= Bill Andrews (photographer) =

American surfer and photographer

Bill Andrews (1944-2017) was a surfer, documentary photographer/videographer, and archivist. During his daily reportage of modern surf culture, Andrews archived over 20,000 surf-related photographs and videos. Some of his work has been preserved online.

Andrews grew up surfing in La Jolla, California. He caught his first wave in 1957 at La Jolla Shores Beach. By the early sixties, he had joined the line-up at Windansea Beach, and with other local surfers, he helped establish Black's Beach as a world class break.

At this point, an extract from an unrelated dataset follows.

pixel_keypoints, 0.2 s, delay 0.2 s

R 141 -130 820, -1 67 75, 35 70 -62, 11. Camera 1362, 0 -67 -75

The Surfer's Journal calls Andrews the “first Black’s local”, a considerable accomplishment given the difficult trail or long paddle to access Black's Beach at that time. In 1965 Andrews’ reputation landed him on the cover of Surfer magazine. The Ron Stoner photograph shows Andrews crouched and gliding on infinite wave face glass at Black's.

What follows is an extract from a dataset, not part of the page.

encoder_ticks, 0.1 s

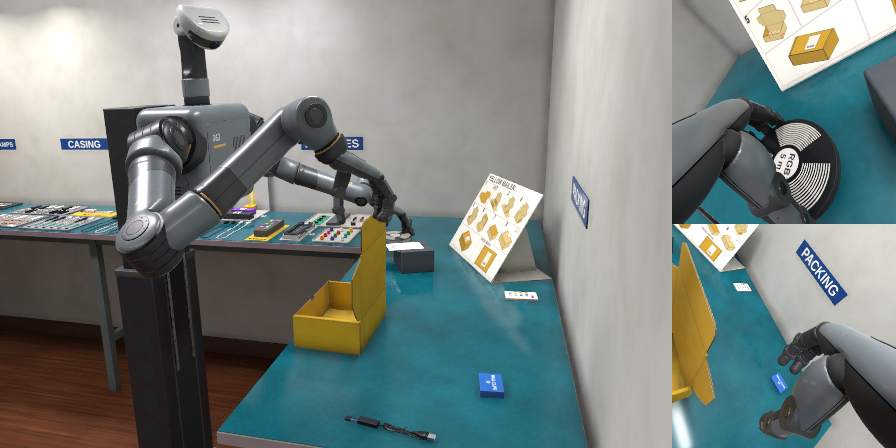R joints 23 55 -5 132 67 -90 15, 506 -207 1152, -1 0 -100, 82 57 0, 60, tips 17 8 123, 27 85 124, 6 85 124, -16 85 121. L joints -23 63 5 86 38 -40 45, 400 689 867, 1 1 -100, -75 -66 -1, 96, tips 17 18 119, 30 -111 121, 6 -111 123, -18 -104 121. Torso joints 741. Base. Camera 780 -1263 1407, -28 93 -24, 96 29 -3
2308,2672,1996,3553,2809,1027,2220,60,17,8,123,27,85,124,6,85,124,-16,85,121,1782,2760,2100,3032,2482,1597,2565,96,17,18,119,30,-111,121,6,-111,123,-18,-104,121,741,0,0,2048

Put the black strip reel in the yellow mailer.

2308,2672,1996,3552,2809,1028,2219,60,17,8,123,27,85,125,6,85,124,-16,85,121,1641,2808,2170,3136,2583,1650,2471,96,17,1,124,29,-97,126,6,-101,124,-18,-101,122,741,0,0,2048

With time, Andrews' long-lived and vocal presence, in and out of the water, made him something of a surf sage. He was cited in numerous articles and videos on surf history including "Welcome to Windansea" by Chris Ahrens, "The Strange Disappearance of Ron Stoner" by Matt Warshaw, PHOTO/STONER by Matt Warshaw, and Ty Ponder's "Sea Level Pressure." Andrews has also appeared in "Magnificent Obsessions" on Voom Network, "Southern California Son" by James Weaver, and "Core La Jolla Shores" by Fred Stoughton.

In 2016 Andrews was diagnosed with ALS. Using a walker he designed himself and later, a motorized wheelchair he also customized, Andrews continued to frequent his favorite beaches. Local media broadcast his story to a new audience, calling him a legendary surfer and one of the last great watermen. Bill Andrews died 26 October 2017. An announcement by SURFER ends in Andrews' own words, “Every day spent surfing was worth it, and I wouldn’t change a thing.”